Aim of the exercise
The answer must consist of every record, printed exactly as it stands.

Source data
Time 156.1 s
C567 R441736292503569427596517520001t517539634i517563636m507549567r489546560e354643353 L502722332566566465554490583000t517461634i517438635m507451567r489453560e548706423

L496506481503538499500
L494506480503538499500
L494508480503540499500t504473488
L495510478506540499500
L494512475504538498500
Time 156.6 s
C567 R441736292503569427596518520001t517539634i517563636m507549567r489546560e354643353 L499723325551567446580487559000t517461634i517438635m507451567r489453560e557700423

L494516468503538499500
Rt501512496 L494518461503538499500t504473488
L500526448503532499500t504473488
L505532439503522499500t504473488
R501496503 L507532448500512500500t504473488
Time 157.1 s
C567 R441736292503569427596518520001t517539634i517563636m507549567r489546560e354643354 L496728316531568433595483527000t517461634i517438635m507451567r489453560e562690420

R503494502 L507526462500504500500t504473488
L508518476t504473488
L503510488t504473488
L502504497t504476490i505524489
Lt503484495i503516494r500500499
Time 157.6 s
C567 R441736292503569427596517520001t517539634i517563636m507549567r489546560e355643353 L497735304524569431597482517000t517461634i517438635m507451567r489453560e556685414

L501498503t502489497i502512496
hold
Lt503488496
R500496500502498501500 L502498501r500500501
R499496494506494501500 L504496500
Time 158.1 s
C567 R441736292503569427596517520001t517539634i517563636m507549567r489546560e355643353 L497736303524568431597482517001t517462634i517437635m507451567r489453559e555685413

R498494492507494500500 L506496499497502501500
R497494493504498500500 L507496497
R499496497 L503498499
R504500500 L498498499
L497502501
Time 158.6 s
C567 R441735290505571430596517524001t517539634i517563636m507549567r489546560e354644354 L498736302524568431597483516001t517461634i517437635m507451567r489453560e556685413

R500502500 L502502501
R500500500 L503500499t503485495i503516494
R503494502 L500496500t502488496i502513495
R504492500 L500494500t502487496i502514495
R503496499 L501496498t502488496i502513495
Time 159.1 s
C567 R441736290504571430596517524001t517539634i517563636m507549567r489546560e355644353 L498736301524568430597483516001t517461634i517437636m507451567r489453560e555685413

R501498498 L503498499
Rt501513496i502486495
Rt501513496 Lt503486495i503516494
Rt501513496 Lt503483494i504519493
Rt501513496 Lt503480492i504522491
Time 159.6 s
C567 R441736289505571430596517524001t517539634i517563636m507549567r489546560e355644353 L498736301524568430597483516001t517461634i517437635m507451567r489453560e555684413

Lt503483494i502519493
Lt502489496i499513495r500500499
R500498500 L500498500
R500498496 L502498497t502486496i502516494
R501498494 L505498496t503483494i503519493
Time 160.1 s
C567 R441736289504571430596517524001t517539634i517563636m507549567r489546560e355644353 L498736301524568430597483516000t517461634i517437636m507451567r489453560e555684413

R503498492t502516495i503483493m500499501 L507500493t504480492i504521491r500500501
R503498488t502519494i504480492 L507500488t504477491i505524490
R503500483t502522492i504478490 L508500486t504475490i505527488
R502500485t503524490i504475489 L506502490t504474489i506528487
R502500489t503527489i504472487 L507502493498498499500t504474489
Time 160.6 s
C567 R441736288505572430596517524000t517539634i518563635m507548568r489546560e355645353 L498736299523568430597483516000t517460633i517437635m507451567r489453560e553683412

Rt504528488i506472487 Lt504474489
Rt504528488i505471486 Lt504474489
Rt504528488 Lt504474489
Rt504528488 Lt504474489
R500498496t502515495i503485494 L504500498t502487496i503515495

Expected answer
Time 156.1 s
C567 R441736292503569427596517520001t517539634i517563636m507549567r489546560e354643353 L502722332566566465554490583000t517461634i517438635m507451567r489453560e548706423

L496506481503538499500
L494506480503538499500
L494508480503540499500t504473488
L495510478506540499500
L494512475504538498500
Time 156.6 s
C567 R441736292503569427596518520001t517539634i517563636m507549567r489546560e354643353 L499723325551567446580487559000t517461634i517438635m507451567r489453560e557700423

L494516468503538499500
Rt501512496 L494518461503538499500t504473488
L500526448503532499500t504473488
L505532439503522499500t504473488
R501496503 L507532448500512500500t504473488
Time 157.1 s
C567 R441736292503569427596518520001t517539634i517563636m507549567r489546560e354643354 L496728316531568433595483527000t517461634i517438635m507451567r489453560e562690420

R503494502 L507526462500504500500t504473488
L508518476t504473488
L503510488t504473488
L502504497t504476490i505524489
Lt503484495i503516494r500500499
Time 157.6 s
C567 R441736292503569427596517520001t517539634i517563636m507549567r489546560e355643353 L497735304524569431597482517000t517461634i517438635m507451567r489453560e556685414

L501498503t502489497i502512496
hold
Lt503488496
R500496500502498501500 L502498501r500500501
R499496494506494501500 L504496500
Time 158.1 s
C567 R441736292503569427596517520001t517539634i517563636m507549567r489546560e355643353 L497736303524568431597482517001t517462634i517437635m507451567r489453559e555685413

R498494492507494500500 L506496499497502501500
R497494493504498500500 L507496497
R499496497 L503498499
R504500500 L498498499
L497502501
Time 158.6 s
C567 R441735290505571430596517524001t517539634i517563636m507549567r489546560e354644354 L498736302524568431597483516001t517461634i517437635m507451567r489453560e556685413

R500502500 L502502501
R500500500 L503500499t503485495i503516494
R503494502 L500496500t502488496i502513495
R504492500 L500494500t502487496i502514495
R503496499 L501496498t502488496i502513495
Time 159.1 s
C567 R441736290504571430596517524001t517539634i517563636m507549567r489546560e355644353 L498736301524568430597483516001t517461634i517437636m507451567r489453560e555685413

R501498498 L503498499
Rt501513496i502486495
Rt501513496 Lt503486495i503516494
Rt501513496 Lt503483494i504519493
Rt501513496 Lt503480492i504522491
Time 159.6 s
C567 R441736289505571430596517524001t517539634i517563636m507549567r489546560e355644353 L498736301524568430597483516001t517461634i517437635m507451567r489453560e555684413

Lt503483494i502519493
Lt502489496i499513495r500500499
R500498500 L500498500
R500498496 L502498497t502486496i502516494
R501498494 L505498496t503483494i503519493
Time 160.1 s
C567 R441736289504571430596517524001t517539634i517563636m507549567r489546560e355644353 L498736301524568430597483516000t517461634i517437636m507451567r489453560e555684413

R503498492t502516495i503483493m500499501 L507500493t504480492i504521491r500500501
R503498488t502519494i504480492 L507500488t504477491i505524490
R503500483t502522492i504478490 L508500486t504475490i505527488
R502500485t503524490i504475489 L506502490t504474489i506528487
R502500489t503527489i504472487 L507502493498498499500t504474489
Time 160.6 s
C567 R441736288505572430596517524000t517539634i518563635m507548568r489546560e355645353 L498736299523568430597483516000t517460633i517437635m507451567r489453560e553683412

Rt504528488i506472487 Lt504474489
Rt504528488i505471486 Lt504474489
Rt504528488 Lt504474489
Rt504528488 Lt504474489
R500498496t502515495i503485494 L504500498t502487496i503515495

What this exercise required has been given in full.